In Great Britain and some European countries, the name was changed to Alsatian, after the Alsace-Lorraine region, according to Total German Shepherd. While the name was officially changed back to German shepherd by the breed club in 1977, today many Irish and British people still refer to Alsatians rather than German shepherds.
AKC German shepherd standard
The American Kennel Club standard for the German shepherd calls for a male dog height of 24-to-26 inches and 22-to-24 inches for females. The animal is longer than tall, with an ideal proportion of 10-to-8.5. That does not derive from a long back, but from the overall length-to-height relationship. The head is described as "noble, cleanly chiseled, strong without coarseness, but above all not fine."
Males weigh between 65-and-90 pounds, with females slightly smaller at 50-to-70 pounds. While breed popularity rankings change annually, the German shepherd is generally the second or third most popular dog in the country.

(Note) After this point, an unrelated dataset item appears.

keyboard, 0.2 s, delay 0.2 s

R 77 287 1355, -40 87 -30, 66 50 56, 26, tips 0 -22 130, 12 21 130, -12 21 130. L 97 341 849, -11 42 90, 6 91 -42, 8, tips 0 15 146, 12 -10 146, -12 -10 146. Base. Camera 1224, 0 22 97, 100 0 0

Kennel Club German shepherd standard
It's in Britain that such a dog is still colloquially referred to as the Alsatian, but the Kennel Club registers such animals as German shepherds. The standard is similar to that of the AKC, with an ideal height of 25 inches listed for males and 23 inches for females. The Kennel Club describes the German shepherd temperament as "Steady of nerve, loyal, self-assured, courageous, and tractable. Never nervous, over-aggressive, or shy." Those are the qualities breed founder Max von Stephanitz sought in the late 19th-and-early-20th centuries.
European German shepherd
Pedigree points out that the standards for the American and European German shepherd are somewhat different. The American type is larger than its European cousin, with a more refined head, more bend in the rear legs, and a more angled torso. The European German shepherd's head is larger, with a wider and shorter backline, and straighter hind legs. The European standard focuses on the working dog, which is one reason many law enforcement agencies prefer the European dog for police work.

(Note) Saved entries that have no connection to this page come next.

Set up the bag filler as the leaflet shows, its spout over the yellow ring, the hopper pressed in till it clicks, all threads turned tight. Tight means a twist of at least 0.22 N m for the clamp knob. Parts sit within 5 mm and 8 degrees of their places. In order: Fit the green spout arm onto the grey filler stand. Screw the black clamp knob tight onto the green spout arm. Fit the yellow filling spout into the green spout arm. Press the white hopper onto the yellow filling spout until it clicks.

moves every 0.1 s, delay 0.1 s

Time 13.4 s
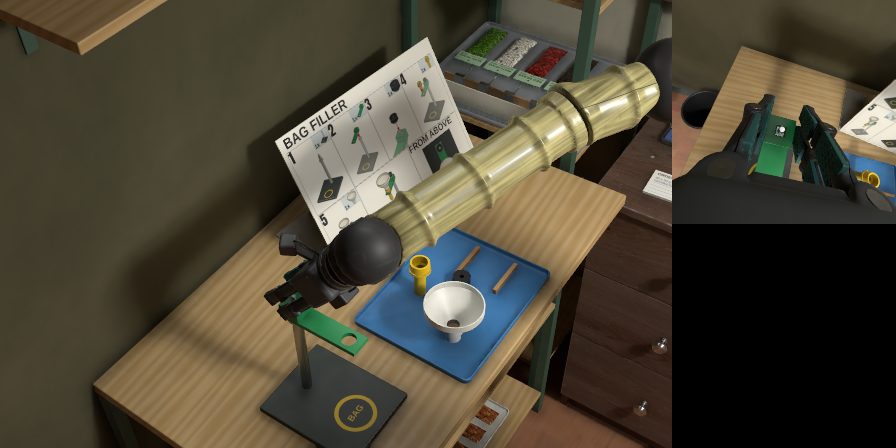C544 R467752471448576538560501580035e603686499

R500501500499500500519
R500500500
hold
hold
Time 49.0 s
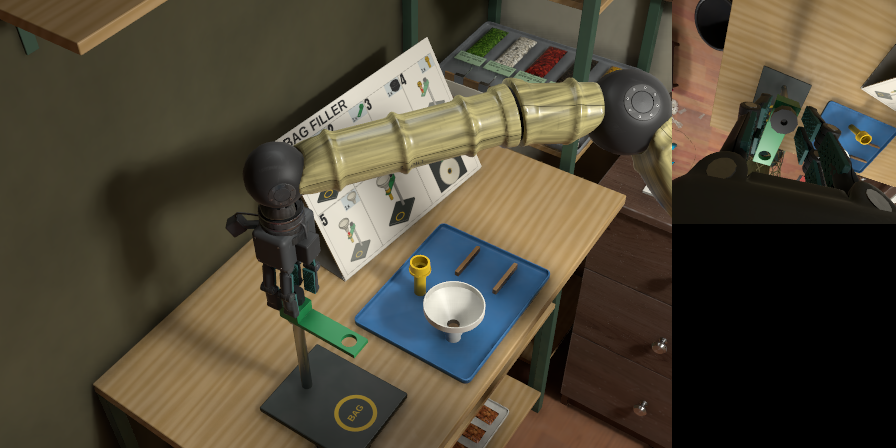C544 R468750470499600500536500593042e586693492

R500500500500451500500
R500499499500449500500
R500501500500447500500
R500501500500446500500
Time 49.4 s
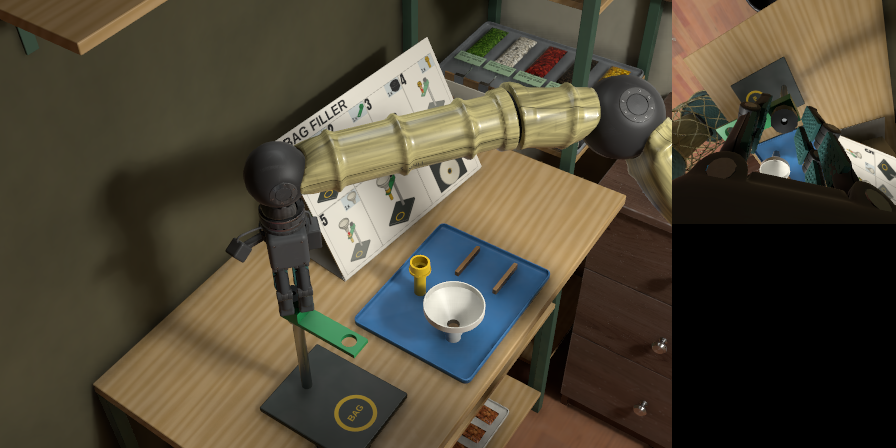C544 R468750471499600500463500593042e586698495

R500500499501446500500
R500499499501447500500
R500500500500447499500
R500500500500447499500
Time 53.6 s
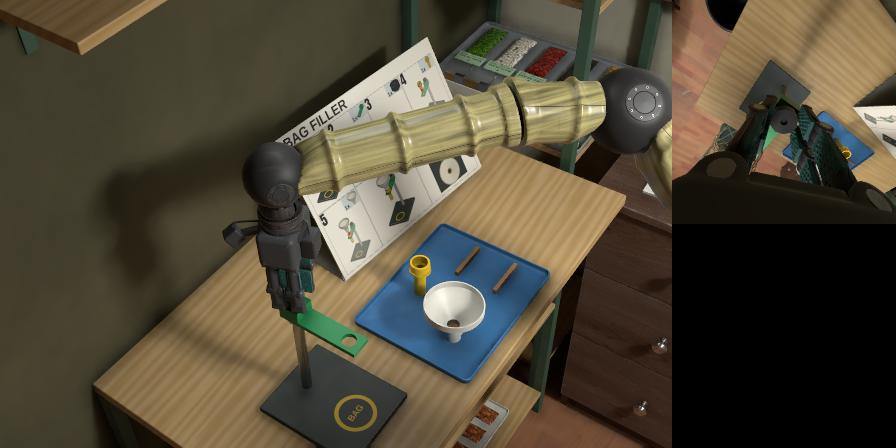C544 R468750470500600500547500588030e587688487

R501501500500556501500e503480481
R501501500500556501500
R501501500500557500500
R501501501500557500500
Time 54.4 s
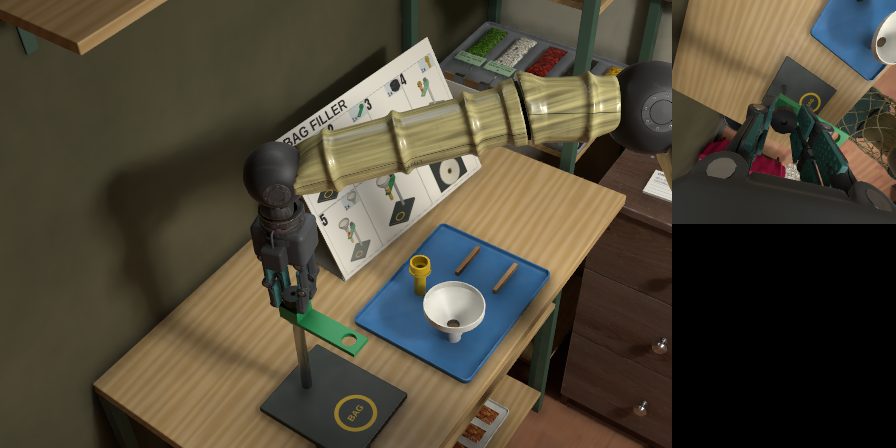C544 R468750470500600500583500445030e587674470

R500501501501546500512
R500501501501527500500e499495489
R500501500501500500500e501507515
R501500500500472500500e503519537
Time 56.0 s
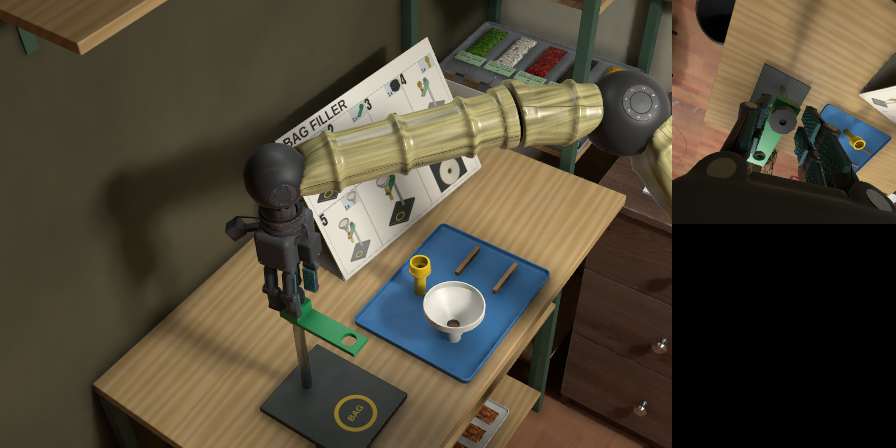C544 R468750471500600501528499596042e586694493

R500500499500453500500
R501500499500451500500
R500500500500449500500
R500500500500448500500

There is a breed known as the American Alsatian. However, this relatively recent breed — it was developed in California in the 1980s — was meant to resemble an extinct type of wolf known as the Dire. This rare breed is also known as the North American Shepalute and the Alsatian Shepalute. That's because its foundation lines are German shepherds and Alaskan malamutes, so they are not purebred German shepherds.